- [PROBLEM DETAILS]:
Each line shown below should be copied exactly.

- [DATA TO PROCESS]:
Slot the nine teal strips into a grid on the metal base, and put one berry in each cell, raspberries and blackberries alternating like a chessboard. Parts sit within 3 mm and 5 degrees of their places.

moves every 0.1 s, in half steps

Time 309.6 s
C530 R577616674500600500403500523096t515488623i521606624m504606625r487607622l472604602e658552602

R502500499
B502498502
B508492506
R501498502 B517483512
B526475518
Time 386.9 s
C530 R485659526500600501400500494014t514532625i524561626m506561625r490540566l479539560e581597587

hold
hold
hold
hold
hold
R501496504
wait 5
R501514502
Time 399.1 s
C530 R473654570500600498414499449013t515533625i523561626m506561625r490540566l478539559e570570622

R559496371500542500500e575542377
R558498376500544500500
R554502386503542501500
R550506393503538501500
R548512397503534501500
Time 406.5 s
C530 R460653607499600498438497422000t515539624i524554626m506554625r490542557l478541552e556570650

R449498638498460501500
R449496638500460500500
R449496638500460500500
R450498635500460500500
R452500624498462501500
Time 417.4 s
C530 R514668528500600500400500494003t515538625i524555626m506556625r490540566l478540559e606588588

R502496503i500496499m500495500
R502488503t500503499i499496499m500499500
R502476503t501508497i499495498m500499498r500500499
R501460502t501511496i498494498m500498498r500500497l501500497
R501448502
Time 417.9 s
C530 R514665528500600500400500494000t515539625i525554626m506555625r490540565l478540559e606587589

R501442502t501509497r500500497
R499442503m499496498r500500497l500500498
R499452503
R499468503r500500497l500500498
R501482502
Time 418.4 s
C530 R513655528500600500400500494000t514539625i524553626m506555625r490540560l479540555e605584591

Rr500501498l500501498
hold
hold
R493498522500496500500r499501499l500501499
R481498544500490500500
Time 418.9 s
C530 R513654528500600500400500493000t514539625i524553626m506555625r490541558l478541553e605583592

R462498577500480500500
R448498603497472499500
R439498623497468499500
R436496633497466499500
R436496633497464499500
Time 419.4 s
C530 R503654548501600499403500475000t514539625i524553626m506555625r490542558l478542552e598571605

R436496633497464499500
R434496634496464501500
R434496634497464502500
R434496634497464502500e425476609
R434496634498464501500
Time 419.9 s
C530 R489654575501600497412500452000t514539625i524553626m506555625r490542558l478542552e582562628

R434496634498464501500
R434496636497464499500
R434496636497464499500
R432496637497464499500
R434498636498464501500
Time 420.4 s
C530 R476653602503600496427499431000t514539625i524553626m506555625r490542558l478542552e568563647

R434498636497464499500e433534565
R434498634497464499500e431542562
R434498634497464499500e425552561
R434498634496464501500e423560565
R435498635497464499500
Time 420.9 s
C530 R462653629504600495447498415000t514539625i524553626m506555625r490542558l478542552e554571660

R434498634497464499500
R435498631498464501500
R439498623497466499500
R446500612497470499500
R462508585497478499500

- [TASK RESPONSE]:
Slot the nine teal strips into a grid on the metal base, and put one berry in each cell, raspberries and blackberries alternating like a chessboard. Parts sit within 3 mm and 5 degrees of their places.

moves every 0.1 s, in half steps

Time 309.6 s
C530 R577616674500600500403500523096t515488623i521606624m504606625r487607622l472604602e658552602

R502500499
B502498502
B508492506
R501498502 B517483512
B526475518
Time 386.9 s
C530 R485659526500600501400500494014t514532625i524561626m506561625r490540566l479539560e581597587

hold
hold
hold
hold
hold
R501496504
wait 5
R501514502
Time 399.1 s
C530 R473654570500600498414499449013t515533625i523561626m506561625r490540566l478539559e570570622

R559496371500542500500e575542377
R558498376500544500500
R554502386503542501500
R550506393503538501500
R548512397503534501500
Time 406.5 s
C530 R460653607499600498438497422000t515539624i524554626m506554625r490542557l478541552e556570650

R449498638498460501500
R449496638500460500500
R449496638500460500500
R450498635500460500500
R452500624498462501500
Time 417.4 s
C530 R514668528500600500400500494003t515538625i524555626m506556625r490540566l478540559e606588588

R502496503i500496499m500495500
R502488503t500503499i499496499m500499500
R502476503t501508497i499495498m500499498r500500499
R501460502t501511496i498494498m500498498r500500497l501500497
R501448502
Time 417.9 s
C530 R514665528500600500400500494000t515539625i525554626m506555625r490540565l478540559e606587589

R501442502t501509497r500500497
R499442503m499496498r500500497l500500498
R499452503
R499468503r500500497l500500498
R501482502
Time 418.4 s
C530 R513655528500600500400500494000t514539625i524553626m506555625r490540560l479540555e605584591

Rr500501498l500501498
hold
hold
R493498522500496500500r499501499l500501499
R481498544500490500500
Time 418.9 s
C530 R513654528500600500400500493000t514539625i524553626m506555625r490541558l478541553e605583592

R462498577500480500500
R448498603497472499500
R439498623497468499500
R436496633497466499500
R436496633497464499500
Time 419.4 s
C530 R503654548501600499403500475000t514539625i524553626m506555625r490542558l478542552e598571605

R436496633497464499500
R434496634496464501500
R434496634497464502500
R434496634497464502500e425476609
R434496634498464501500
Time 419.9 s
C530 R489654575501600497412500452000t514539625i524553626m506555625r490542558l478542552e582562628

R434496634498464501500
R434496636497464499500
R434496636497464499500
R432496637497464499500
R434498636498464501500
Time 420.4 s
C530 R476653602503600496427499431000t514539625i524553626m506555625r490542558l478542552e568563647

R434498636497464499500e433534565
R434498634497464499500e431542562
R434498634497464499500e425552561
R434498634496464501500e423560565
R435498635497464499500
Time 420.9 s
C530 R462653629504600495447498415000t514539625i524553626m506555625r490542558l478542552e554571660

R434498634497464499500
R435498631498464501500
R439498623497466499500
R446500612497470499500
R462508585497478499500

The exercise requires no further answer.